Taiwán afirma que las normas de China sobre tierras raras no afectarán a TSMC ni al suministro de chips
El gobierno de Taiwán afirmó hoy que los nuevos límites de China a las exportaciones de tierras raras no dañarán la industria de chips de la isla. El Ministerio de Asuntos Económicos explicó que los materiales restringidos difieren de los utilizados en la producción de semiconductores. La mayor parte de las tierras raras utilizadas en Taiwán provienen de Europa, Estados Unidos y Japón. Esta combinación ayuda a la isla a mantener estable su cadena de suministro de chips. El ministerio también señaló que no hay necesidad de preocuparse por escasez de chips en este momento.
La cadena de suministro más amplia enfrenta riesgos
Sin embargo, las nuevas normas chinas podrían sacudir los mercados globales. China ahora requiere que los exportadores busquen la aprobación del gobierno antes de enviar cualquier producto que contenga más del 0,1% de ciertas tierras raras. Esta MEDIDA podría causar desaceleraciones en industrias que dependen de estos materiales, como vehículos eléctricos y drones.

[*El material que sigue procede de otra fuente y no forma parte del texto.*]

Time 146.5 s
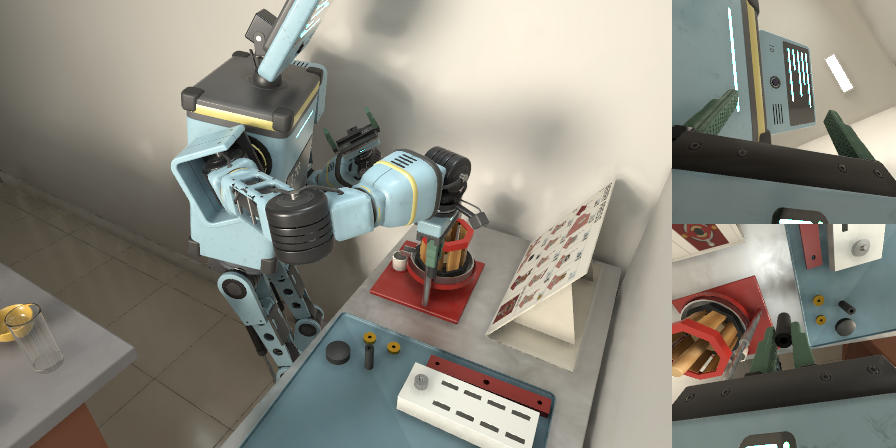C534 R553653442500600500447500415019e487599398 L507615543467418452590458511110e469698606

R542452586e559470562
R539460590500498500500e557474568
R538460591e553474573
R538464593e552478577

ASML Holding (ASML) también podría enfrentar retrasos en los envíos debido al nuevo proceso de revisión. La empresa holandesa fabrica las herramientas utilizadas para producir los chips más avanzados del mundo. China controla aproximadamente el 70% de la minería global de tierras raras y más del 90% del procesamiento. Esto le da a Pekín una influencia importante sobre las industrias que dependen de estos elementos.
Las tensiones entre EE.UU. y China aumentan la presión en el mercado
El momento del anuncio de China ha llamado la atención. Se espera que los presidentes Donald Trump y Xi Jinping se reúnan más adelante este mes durante la cumbre de Cooperación Económica Asia-Pacífico en Corea del Sur. Las restricciones a la exportación llegaron solo semanas antes de ese evento.
En respuesta, Trump anunció nuevos aranceles del 100% sobre productos chinos y advirtió que podría cancelar la reunión. Calificó el movimiento de China como "hostil". China dijo que sus controles se basaban en preocupaciones de seguridad nacional y argumentó que Estados Unidos aplica más restricciones a la exportación que China. Los funcionarios de Taiwán dijeron que continuarán monitoreando la situación, ya que los controles aún podrían afectar a sectores más allá de los chips.